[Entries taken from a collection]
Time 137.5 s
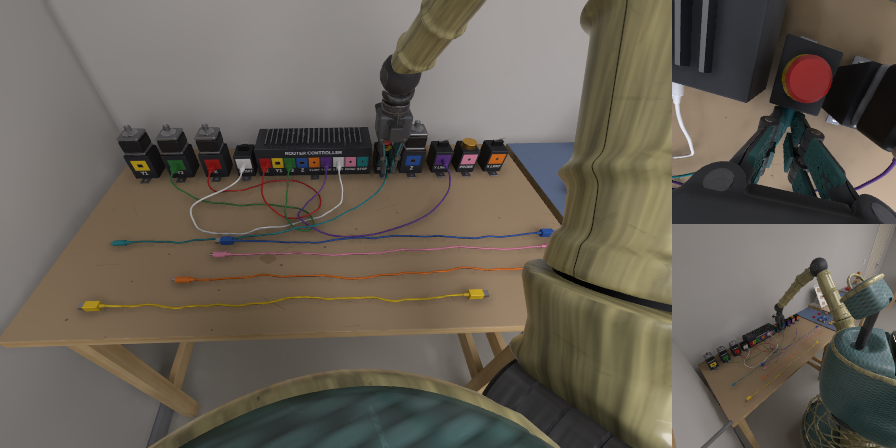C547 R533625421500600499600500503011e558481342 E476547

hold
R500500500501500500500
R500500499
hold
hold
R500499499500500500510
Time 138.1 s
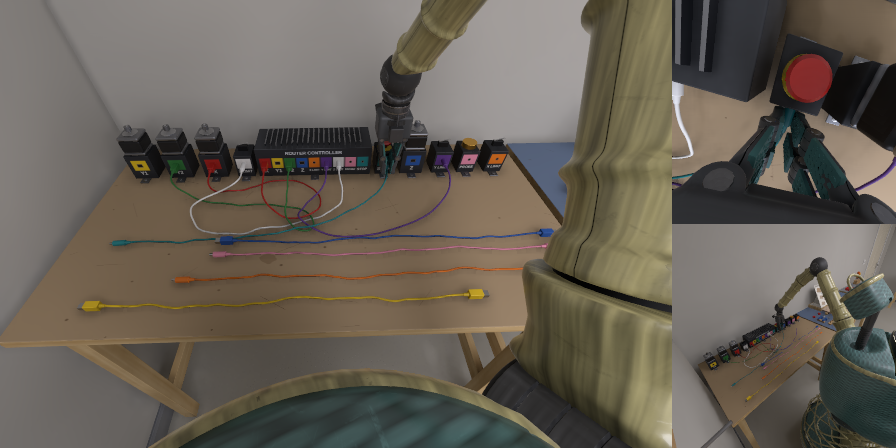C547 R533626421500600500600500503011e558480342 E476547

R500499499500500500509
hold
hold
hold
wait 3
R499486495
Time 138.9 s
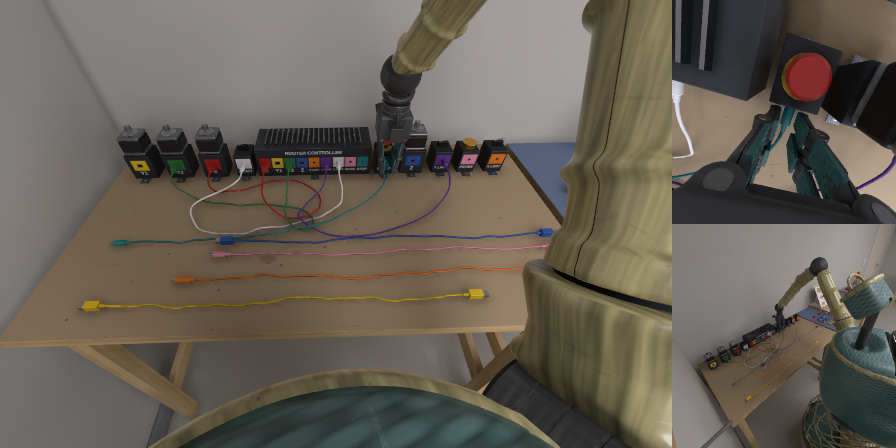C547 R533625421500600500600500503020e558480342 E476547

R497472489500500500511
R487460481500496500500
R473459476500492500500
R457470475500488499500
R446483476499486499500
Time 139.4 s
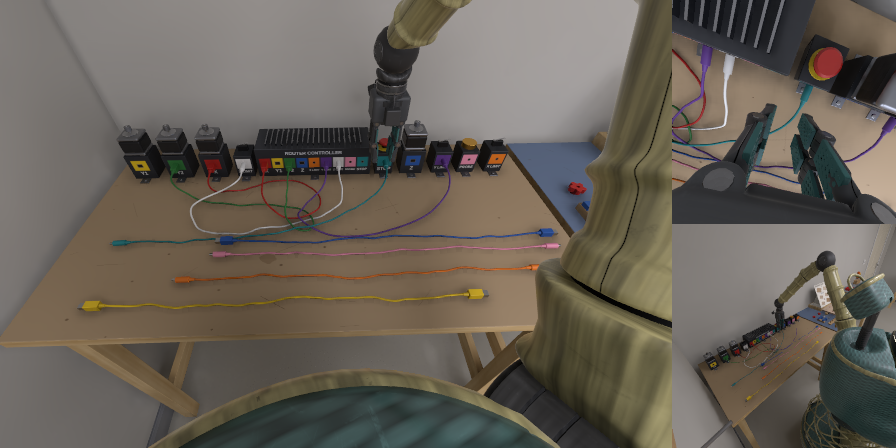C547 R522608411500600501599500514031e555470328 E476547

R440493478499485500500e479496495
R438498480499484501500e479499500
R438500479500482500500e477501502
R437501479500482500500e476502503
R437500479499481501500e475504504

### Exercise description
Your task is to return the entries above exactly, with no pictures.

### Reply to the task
Time 137.5 s
C547 R533625421500600499600500503011e558481342 E476547

hold
R500500500501500500500
R500500499
hold
hold
R500499499500500500510
Time 138.1 s
C547 R533626421500600500600500503011e558480342 E476547

R500499499500500500509
hold
hold
hold
wait 3
R499486495
Time 138.9 s
C547 R533625421500600500600500503020e558480342 E476547

R497472489500500500511
R487460481500496500500
R473459476500492500500
R457470475500488499500
R446483476499486499500
Time 139.4 s
C547 R522608411500600501599500514031e555470328 E476547

R440493478499485500500e479496495
R438498480499484501500e479499500
R438500479500482500500e477501502
R437501479500482500500e476502503
R437500479499481501500e475504504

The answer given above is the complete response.